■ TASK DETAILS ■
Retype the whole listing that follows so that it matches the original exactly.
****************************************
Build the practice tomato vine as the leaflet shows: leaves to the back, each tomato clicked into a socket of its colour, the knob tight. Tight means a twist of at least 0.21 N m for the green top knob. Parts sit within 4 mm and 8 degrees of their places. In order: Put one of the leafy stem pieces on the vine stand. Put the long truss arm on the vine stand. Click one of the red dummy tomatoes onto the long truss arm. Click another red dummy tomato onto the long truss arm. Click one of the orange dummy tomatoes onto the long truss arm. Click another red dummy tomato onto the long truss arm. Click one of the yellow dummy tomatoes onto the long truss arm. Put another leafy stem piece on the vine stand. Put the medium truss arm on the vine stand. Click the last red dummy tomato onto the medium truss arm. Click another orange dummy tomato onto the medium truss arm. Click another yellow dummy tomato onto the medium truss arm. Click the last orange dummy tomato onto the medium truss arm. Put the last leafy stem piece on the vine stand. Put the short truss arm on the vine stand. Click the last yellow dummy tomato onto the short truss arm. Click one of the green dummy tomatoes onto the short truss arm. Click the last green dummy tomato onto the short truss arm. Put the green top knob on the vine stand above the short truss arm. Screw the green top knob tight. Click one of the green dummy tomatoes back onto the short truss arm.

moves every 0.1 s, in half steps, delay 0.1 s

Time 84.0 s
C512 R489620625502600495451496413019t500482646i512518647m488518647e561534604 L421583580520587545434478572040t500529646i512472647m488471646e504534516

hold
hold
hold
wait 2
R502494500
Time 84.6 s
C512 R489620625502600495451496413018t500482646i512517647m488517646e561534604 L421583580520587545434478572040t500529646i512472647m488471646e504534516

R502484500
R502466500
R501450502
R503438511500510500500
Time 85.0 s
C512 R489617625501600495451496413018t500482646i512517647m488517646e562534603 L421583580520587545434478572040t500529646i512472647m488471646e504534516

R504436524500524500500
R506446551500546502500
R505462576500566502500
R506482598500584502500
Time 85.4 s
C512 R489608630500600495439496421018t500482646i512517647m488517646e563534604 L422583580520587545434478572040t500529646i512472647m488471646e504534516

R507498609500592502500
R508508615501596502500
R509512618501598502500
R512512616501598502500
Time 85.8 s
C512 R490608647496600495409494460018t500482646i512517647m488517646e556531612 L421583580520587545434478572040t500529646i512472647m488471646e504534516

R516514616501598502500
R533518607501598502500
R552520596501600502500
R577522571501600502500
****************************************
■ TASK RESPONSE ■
Build the practice tomato vine as the leaflet shows: leaves to the back, each tomato clicked into a socket of its colour, the knob tight. Tight means a twist of at least 0.21 N m for the green top knob. Parts sit within 4 mm and 8 degrees of their places. In order: Put one of the leafy stem pieces on the vine stand. Put the long truss arm on the vine stand. Click one of the red dummy tomatoes onto the long truss arm. Click another red dummy tomato onto the long truss arm. Click one of the orange dummy tomatoes onto the long truss arm. Click another red dummy tomato onto the long truss arm. Click one of the yellow dummy tomatoes onto the long truss arm. Put another leafy stem piece on the vine stand. Put the medium truss arm on the vine stand. Click the last red dummy tomato onto the medium truss arm. Click another orange dummy tomato onto the medium truss arm. Click another yellow dummy tomato onto the medium truss arm. Click the last orange dummy tomato onto the medium truss arm. Put the last leafy stem piece on the vine stand. Put the short truss arm on the vine stand. Click the last yellow dummy tomato onto the short truss arm. Click one of the green dummy tomatoes onto the short truss arm. Click the last green dummy tomato onto the short truss arm. Put the green top knob on the vine stand above the short truss arm. Screw the green top knob tight. Click one of the green dummy tomatoes back onto the short truss arm.

moves every 0.1 s, in half steps, delay 0.1 s

Time 84.0 s
C512 R489620625502600495451496413019t500482646i512518647m488518647e561534604 L421583580520587545434478572040t500529646i512472647m488471646e504534516

hold
hold
hold
wait 2
R502494500
Time 84.6 s
C512 R489620625502600495451496413018t500482646i512517647m488517646e561534604 L421583580520587545434478572040t500529646i512472647m488471646e504534516

R502484500
R502466500
R501450502
R503438511500510500500
Time 85.0 s
C512 R489617625501600495451496413018t500482646i512517647m488517646e562534603 L421583580520587545434478572040t500529646i512472647m488471646e504534516

R504436524500524500500
R506446551500546502500
R505462576500566502500
R506482598500584502500
Time 85.4 s
C512 R489608630500600495439496421018t500482646i512517647m488517646e563534604 L422583580520587545434478572040t500529646i512472647m488471646e504534516

R507498609500592502500
R508508615501596502500
R509512618501598502500
R512512616501598502500
Time 85.8 s
C512 R490608647496600495409494460018t500482646i512517647m488517646e556531612 L421583580520587545434478572040t500529646i512472647m488471646e504534516

R516514616501598502500
R533518607501598502500
R552520596501600502500
R577522571501600502500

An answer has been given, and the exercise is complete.